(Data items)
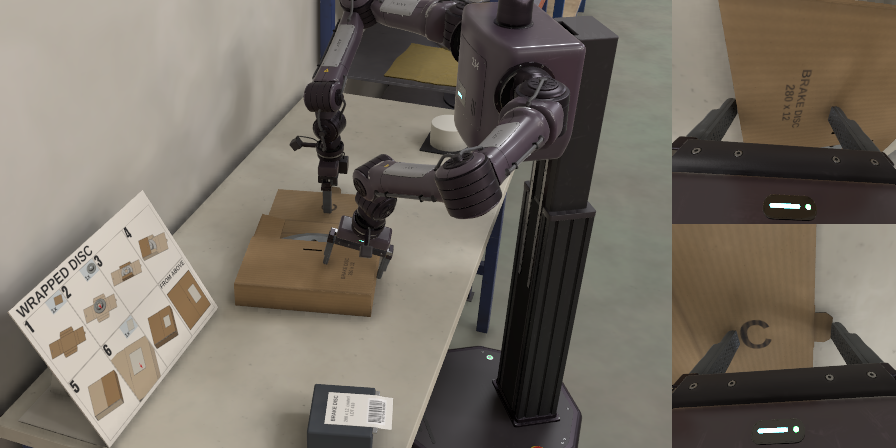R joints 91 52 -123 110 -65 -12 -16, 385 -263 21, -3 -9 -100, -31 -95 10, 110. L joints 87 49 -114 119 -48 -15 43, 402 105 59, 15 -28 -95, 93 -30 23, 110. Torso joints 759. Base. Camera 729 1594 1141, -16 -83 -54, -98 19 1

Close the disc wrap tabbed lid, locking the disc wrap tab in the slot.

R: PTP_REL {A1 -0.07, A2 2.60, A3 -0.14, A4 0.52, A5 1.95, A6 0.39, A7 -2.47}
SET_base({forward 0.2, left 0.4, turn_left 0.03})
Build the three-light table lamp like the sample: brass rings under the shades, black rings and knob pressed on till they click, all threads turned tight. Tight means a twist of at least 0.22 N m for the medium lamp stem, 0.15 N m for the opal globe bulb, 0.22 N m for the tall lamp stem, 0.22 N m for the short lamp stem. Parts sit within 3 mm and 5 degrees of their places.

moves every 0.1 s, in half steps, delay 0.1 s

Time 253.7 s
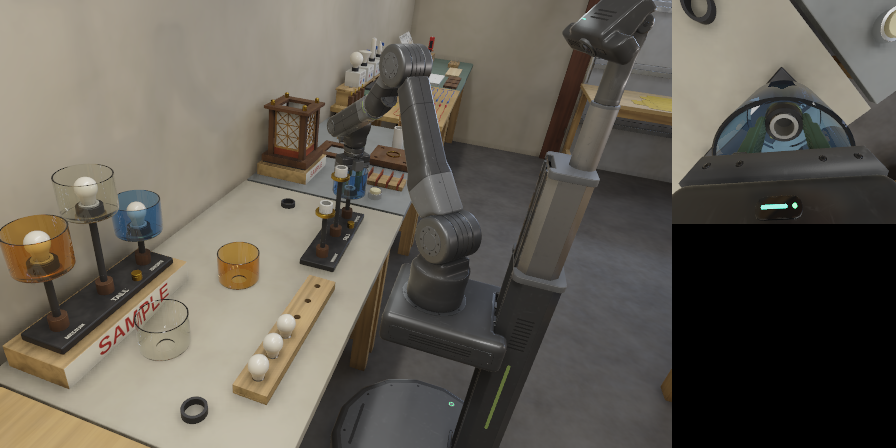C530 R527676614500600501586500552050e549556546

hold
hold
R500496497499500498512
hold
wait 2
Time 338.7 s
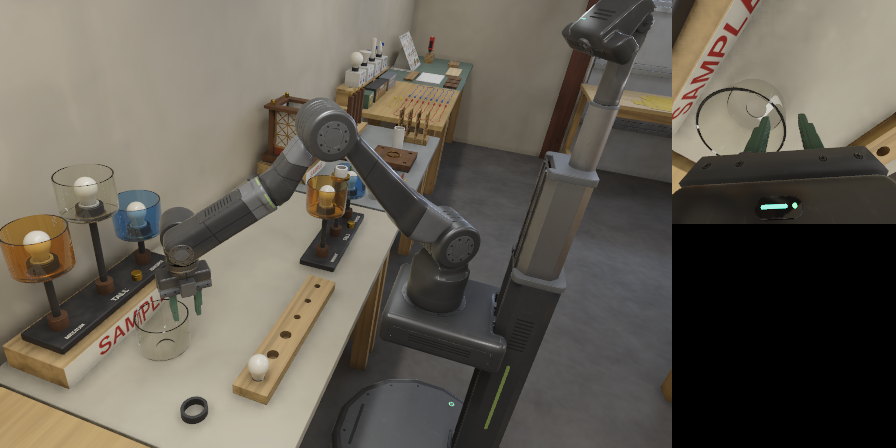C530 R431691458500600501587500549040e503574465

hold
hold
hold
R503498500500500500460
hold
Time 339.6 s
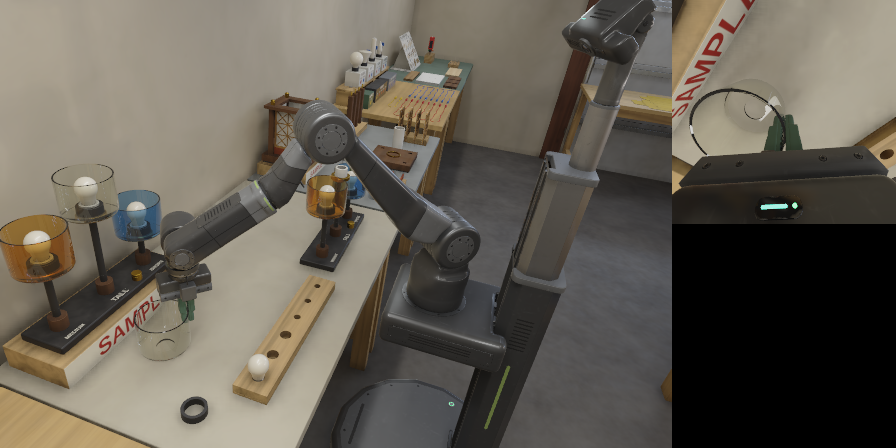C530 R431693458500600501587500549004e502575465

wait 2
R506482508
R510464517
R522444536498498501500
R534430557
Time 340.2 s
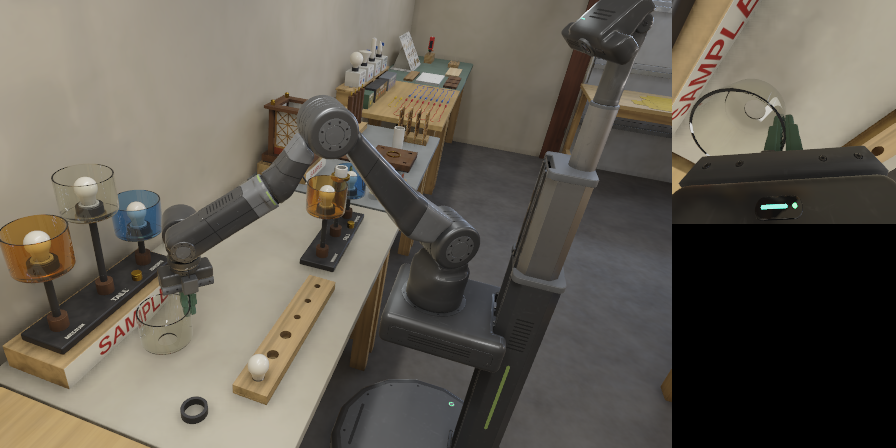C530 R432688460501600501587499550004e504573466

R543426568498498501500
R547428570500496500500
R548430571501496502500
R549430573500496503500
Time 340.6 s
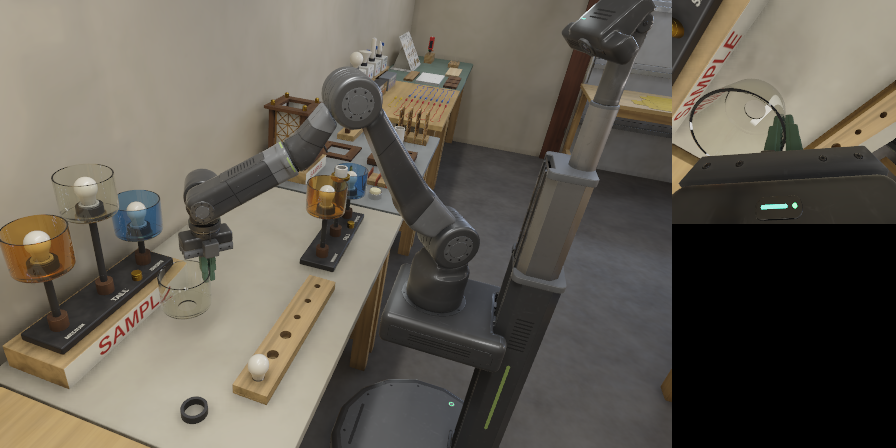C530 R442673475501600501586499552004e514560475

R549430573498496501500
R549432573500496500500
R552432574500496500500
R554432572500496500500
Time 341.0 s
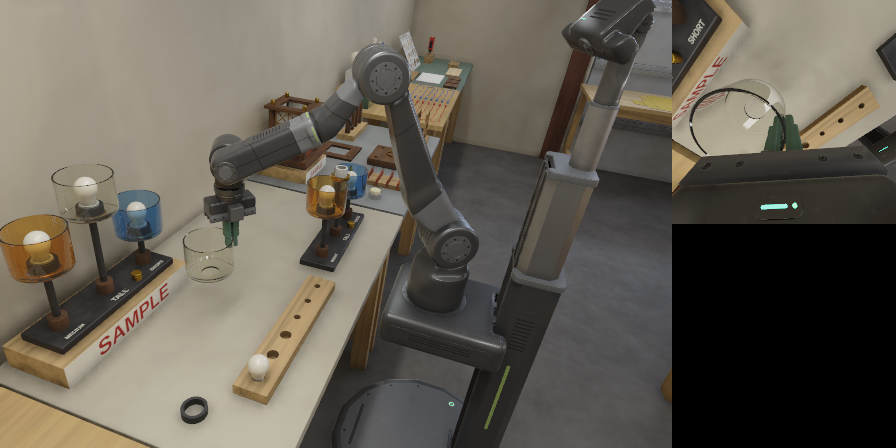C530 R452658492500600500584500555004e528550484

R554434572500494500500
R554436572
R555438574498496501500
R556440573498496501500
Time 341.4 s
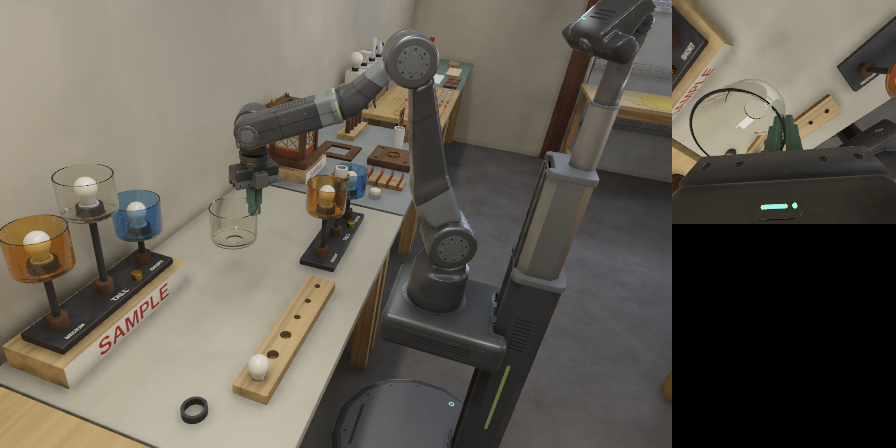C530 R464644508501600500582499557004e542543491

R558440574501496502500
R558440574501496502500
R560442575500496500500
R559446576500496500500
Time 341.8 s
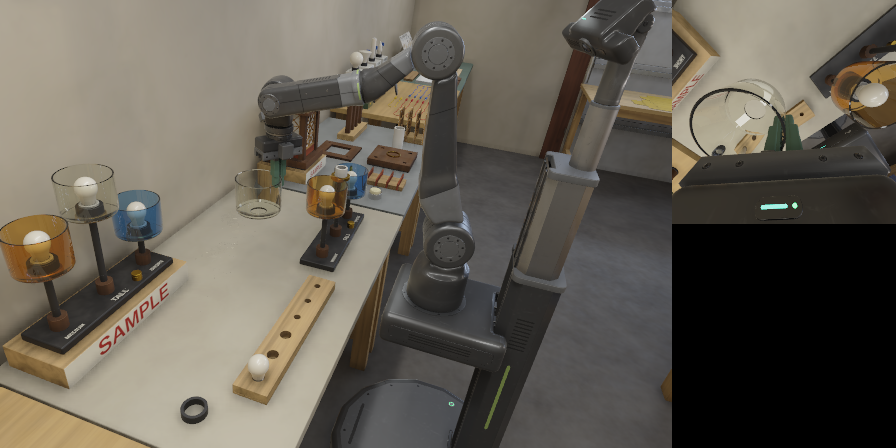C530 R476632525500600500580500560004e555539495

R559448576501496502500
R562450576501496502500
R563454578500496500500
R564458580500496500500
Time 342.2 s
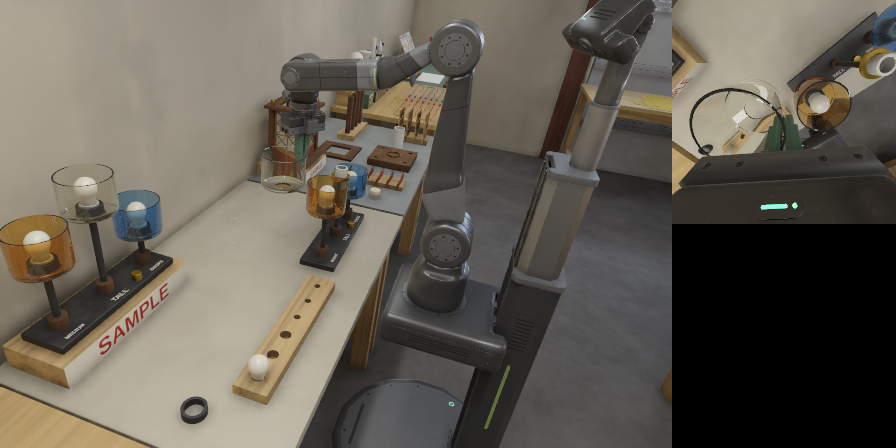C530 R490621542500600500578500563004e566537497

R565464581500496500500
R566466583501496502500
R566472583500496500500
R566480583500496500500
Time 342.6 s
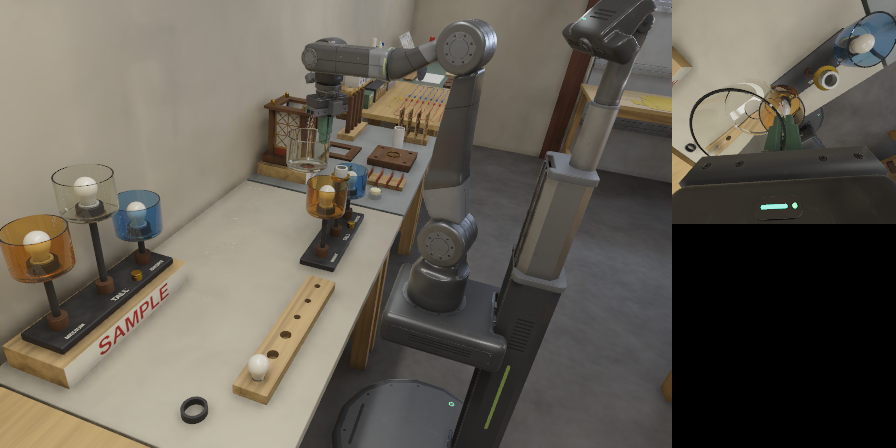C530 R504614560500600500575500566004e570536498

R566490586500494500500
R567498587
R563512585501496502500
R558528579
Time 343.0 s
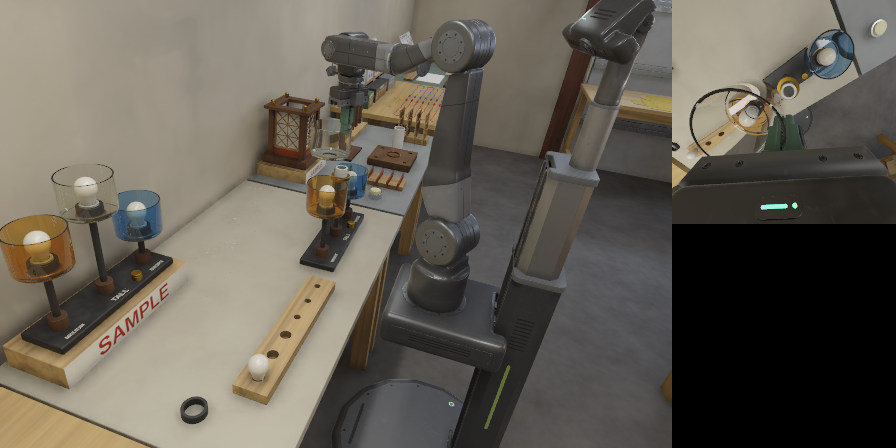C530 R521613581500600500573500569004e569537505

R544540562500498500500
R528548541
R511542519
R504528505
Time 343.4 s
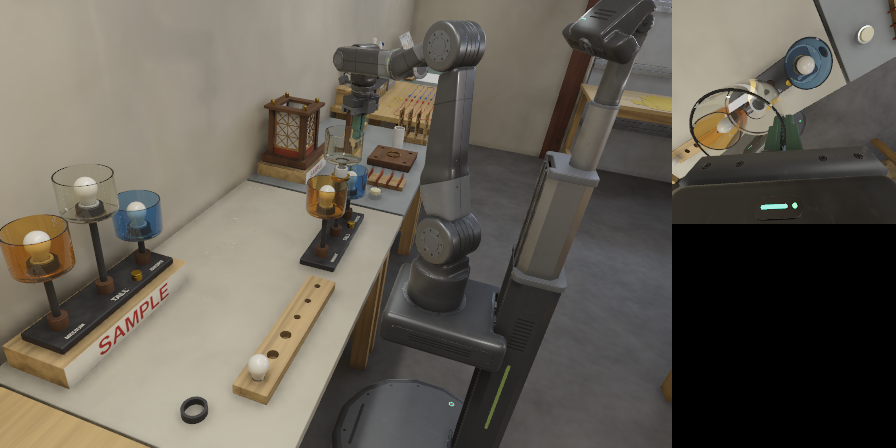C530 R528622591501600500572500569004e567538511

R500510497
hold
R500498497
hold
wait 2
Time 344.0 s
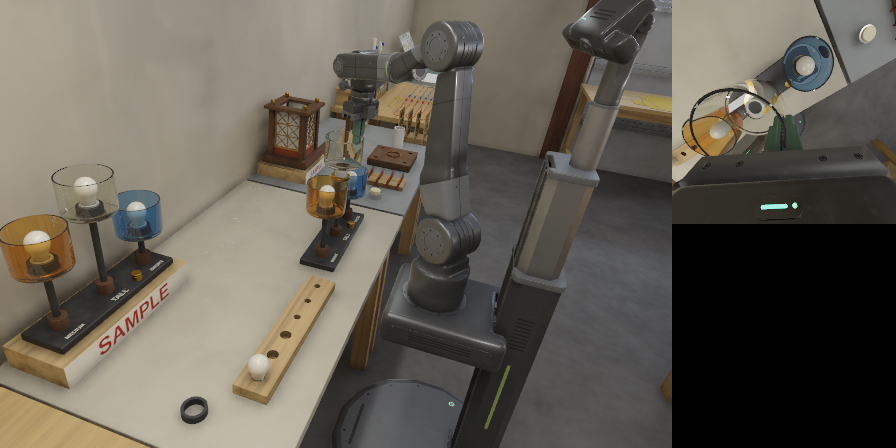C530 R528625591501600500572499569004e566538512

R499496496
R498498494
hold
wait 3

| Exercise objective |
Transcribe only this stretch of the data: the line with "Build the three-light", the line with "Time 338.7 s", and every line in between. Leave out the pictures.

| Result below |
Build the three-light table lamp like the sample: brass rings under the shades, black rings and knob pressed on till they click, all threads turned tight. Tight means a twist of at least 0.22 N m for the medium lamp stem, 0.15 N m for the opal globe bulb, 0.22 N m for the tall lamp stem, 0.22 N m for the short lamp stem. Parts sit within 3 mm and 5 degrees of their places.

moves every 0.1 s, in half steps, delay 0.1 s

Time 253.7 s
C530 R527676614500600501586500552050e549556546

hold
hold
R500496497499500498512
hold
wait 2
Time 338.7 s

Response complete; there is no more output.